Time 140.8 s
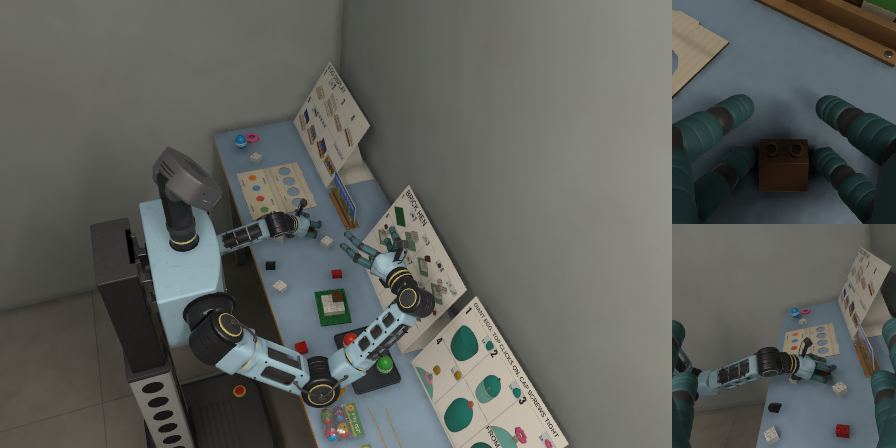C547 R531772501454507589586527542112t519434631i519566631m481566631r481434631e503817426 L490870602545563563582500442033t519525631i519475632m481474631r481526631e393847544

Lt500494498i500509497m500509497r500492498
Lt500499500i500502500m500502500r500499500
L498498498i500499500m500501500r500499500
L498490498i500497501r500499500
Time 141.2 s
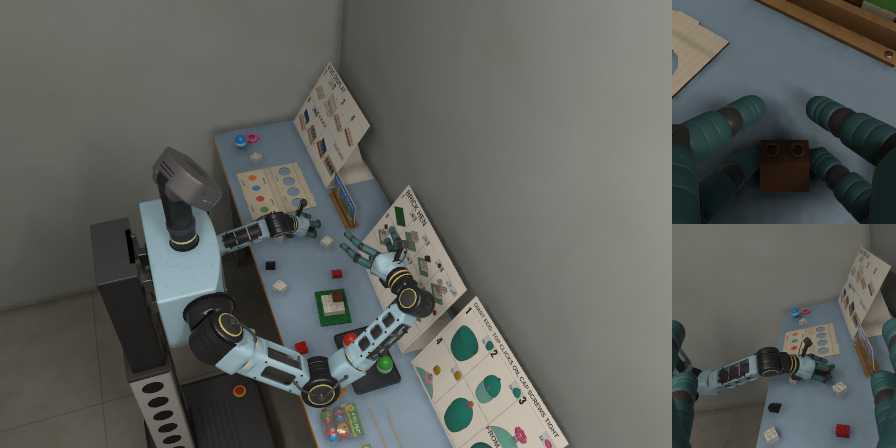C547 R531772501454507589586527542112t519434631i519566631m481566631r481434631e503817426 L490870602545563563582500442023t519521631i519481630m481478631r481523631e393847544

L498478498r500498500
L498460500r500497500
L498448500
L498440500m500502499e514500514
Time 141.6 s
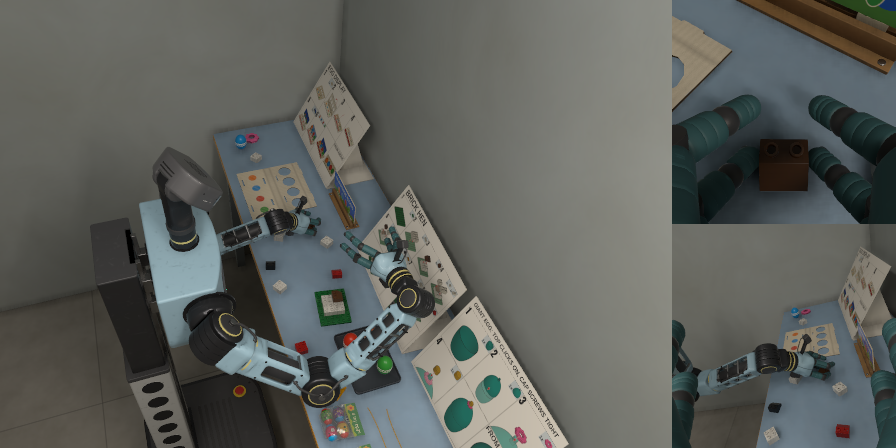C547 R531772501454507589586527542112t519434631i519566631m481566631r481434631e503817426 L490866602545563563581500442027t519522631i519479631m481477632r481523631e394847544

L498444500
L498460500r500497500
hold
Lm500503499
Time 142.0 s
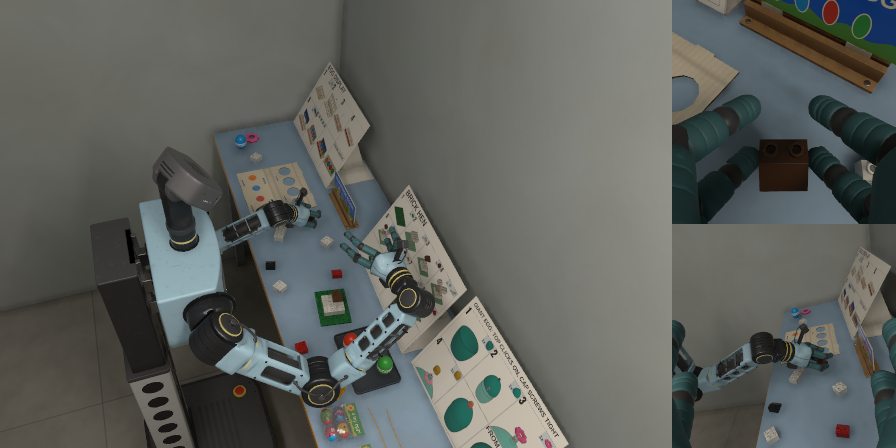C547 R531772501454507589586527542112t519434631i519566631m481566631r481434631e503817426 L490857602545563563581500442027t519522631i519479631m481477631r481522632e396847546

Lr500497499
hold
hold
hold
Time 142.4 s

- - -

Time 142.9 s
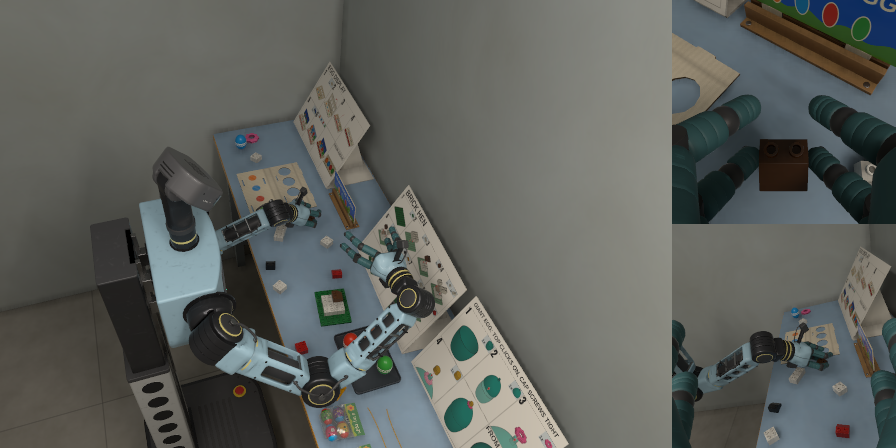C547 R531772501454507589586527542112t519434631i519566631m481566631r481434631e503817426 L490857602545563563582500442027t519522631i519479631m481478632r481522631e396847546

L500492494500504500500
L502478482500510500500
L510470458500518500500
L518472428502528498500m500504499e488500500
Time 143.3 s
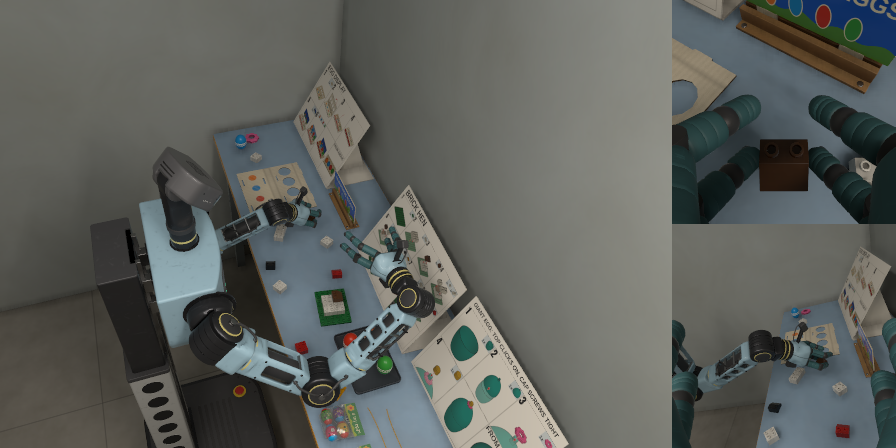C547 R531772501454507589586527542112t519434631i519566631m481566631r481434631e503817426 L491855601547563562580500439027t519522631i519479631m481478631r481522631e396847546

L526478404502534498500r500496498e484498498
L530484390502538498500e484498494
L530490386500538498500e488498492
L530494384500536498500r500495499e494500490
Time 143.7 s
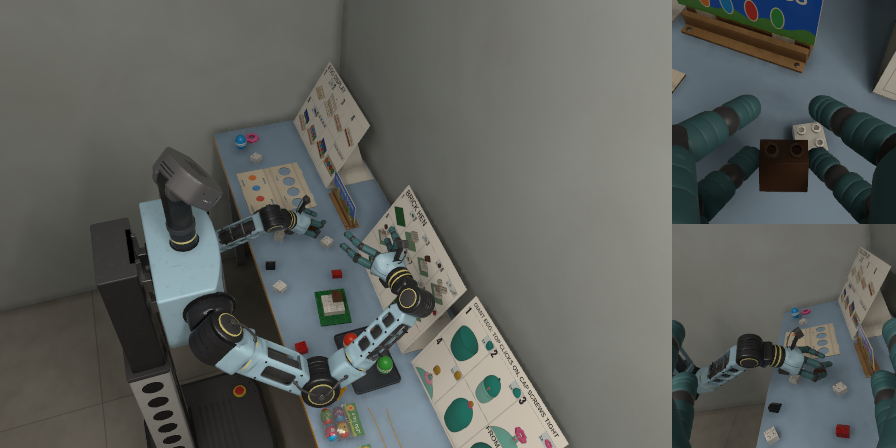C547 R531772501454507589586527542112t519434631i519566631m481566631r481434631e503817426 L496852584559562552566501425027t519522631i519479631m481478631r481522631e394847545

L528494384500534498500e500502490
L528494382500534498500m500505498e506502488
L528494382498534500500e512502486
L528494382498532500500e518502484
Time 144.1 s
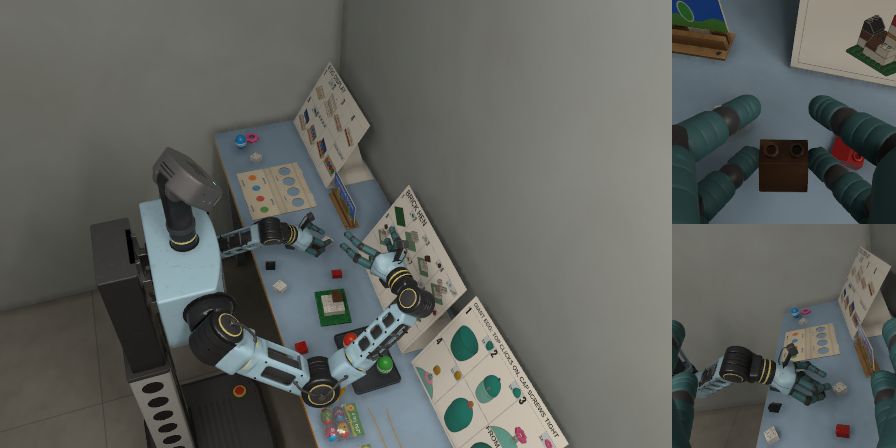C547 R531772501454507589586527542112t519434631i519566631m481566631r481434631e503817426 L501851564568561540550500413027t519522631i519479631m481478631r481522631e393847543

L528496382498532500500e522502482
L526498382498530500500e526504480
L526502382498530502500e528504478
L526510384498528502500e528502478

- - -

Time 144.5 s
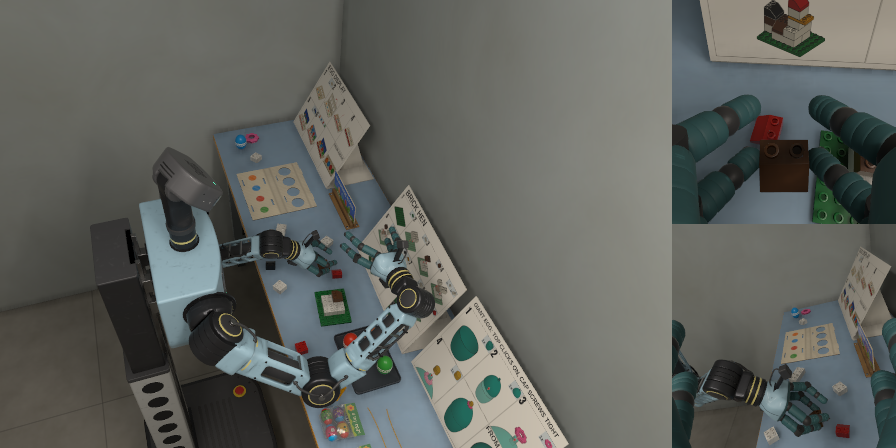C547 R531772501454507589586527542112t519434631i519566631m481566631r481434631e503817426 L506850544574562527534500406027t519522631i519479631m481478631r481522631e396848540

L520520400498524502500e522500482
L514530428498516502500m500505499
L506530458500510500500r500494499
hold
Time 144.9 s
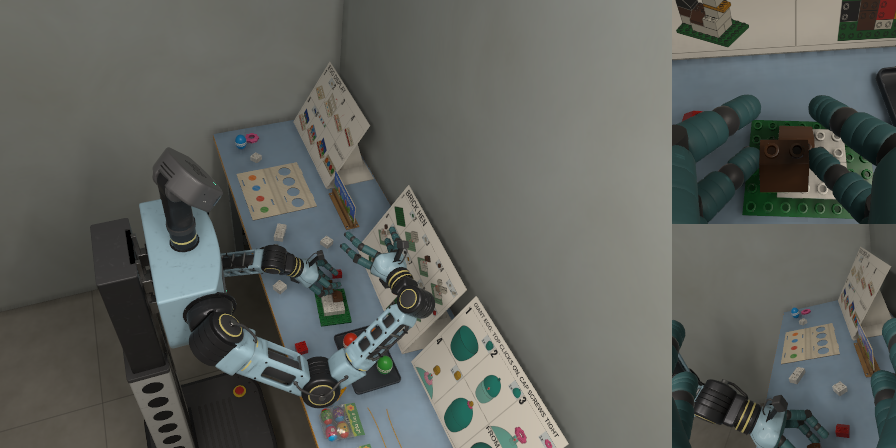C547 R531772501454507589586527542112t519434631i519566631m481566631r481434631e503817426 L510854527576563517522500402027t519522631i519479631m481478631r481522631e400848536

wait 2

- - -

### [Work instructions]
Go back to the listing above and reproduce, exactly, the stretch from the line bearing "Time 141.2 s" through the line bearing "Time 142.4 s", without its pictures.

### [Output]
Time 141.2 s
C547 R531772501454507589586527542112t519434631i519566631m481566631r481434631e503817426 L490870602545563563582500442023t519521631i519481630m481478631r481523631e393847544

L498478498r500498500
L498460500r500497500
L498448500
L498440500m500502499e514500514
Time 141.6 s
C547 R531772501454507589586527542112t519434631i519566631m481566631r481434631e503817426 L490866602545563563581500442027t519522631i519479631m481477632r481523631e394847544

L498444500
L498460500r500497500
hold
Lm500503499
Time 142.0 s
C547 R531772501454507589586527542112t519434631i519566631m481566631r481434631e503817426 L490857602545563563581500442027t519522631i519479631m481477631r481522632e396847546

Lr500497499
hold
hold
hold
Time 142.4 s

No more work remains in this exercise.